When I have some ZIP file with non-ASCII characters and I open it on Krusader, it show a wrong character instead the right one. "Ark" KDE archive tool show correctly those filenames. If I extract that files, the names finally are created correctly. Example ZIP: https://goo.gl/g6pt8D with filenames with non ASCII characters that are showed like a question mark inside a diamond in Krusader. ├── 01.- Recorte & Nitidez.jpg ├── 02.- Brillo.jpg ├── 03.- Contraste.jpg ├── 04.- Escala de Colores.jpg ├── 05.- Barras de Color de Calibración HD.jpg ├── 06.- Barras de Color de Calibración HD (Negro).jpg ├── 07.- Patrones de Verificación │ ├── 01.- Croma 4-4-4 & 4-2-2.png │ ├── 02.- Prueba de degradado.jpg │ ├── 03.- 0-100%.jpg │ ├── 04.- Widscreen.jpg │ ├── 05.- Academia.jpg │ ├── 06.- Panavisión.jpg │ └── 07.- 4-3.jpg ├── 08.- Patrones Avanzados │ ├── 01.- Patron de Color & Tinte.jpg │ └── 02.- 75% Para televisores con C.M.S. activado.jpg └── Información sobre Calibración HD.pdf
Created attachment 104563 [details] Characters non ASCII not showed correctly
Please upload the test zip to some service that does not require a Google account, e.g. here.

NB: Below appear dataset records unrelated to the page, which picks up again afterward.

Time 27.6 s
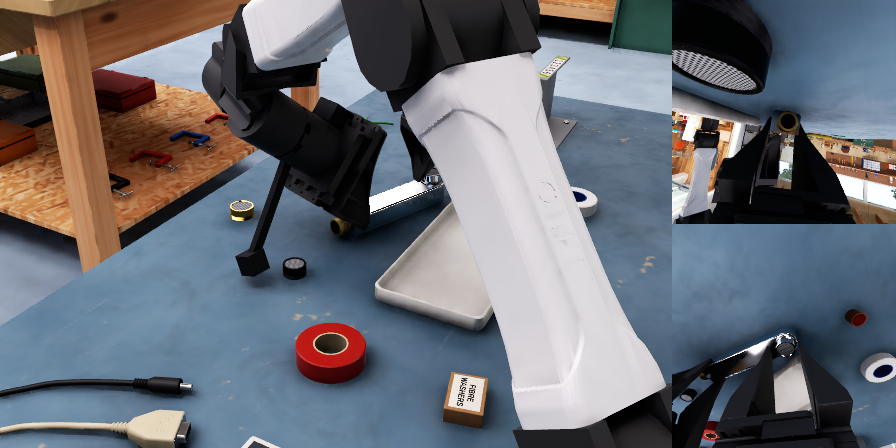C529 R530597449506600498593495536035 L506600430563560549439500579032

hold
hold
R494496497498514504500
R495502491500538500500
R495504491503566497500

(In reply to Alex Bikadorov from comment #2) > Please upload the test zip to some service that does not require a Google > account, e.g. here. Sorry, I tried, but it's 9MiB size, so I'm looking another way to share it, but will be late.
You could also create a simple ZIP file with the same (broken) names, but 0 byte files. We don't need the 9 MiB data :)
Archive file (10MiB) at http://www.filedropper.com/fullhdcalibracionhd
(In reply to Christoph Feck from comment #4) > You could also create a simple ZIP file with the same (broken) names, but 0 > byte files. We don't need the 9 MiB data :) Sorry, I think from my own computer I could recreate that issue. In fact, when I tried to reduce size (uncompressing and deleting the PDF file inside) and then I zipped from Krusader again, I notice I had TWO ARCHIVE FILENAMES IDENTICAL. So I investigate a little more and created a bug (I think is a bug) in OpenSUSE bugs: https://bugzilla.opensuse.org/show_bug.cgi?id=1029568 That's why I prefer to send you the original one archive. My apologizes.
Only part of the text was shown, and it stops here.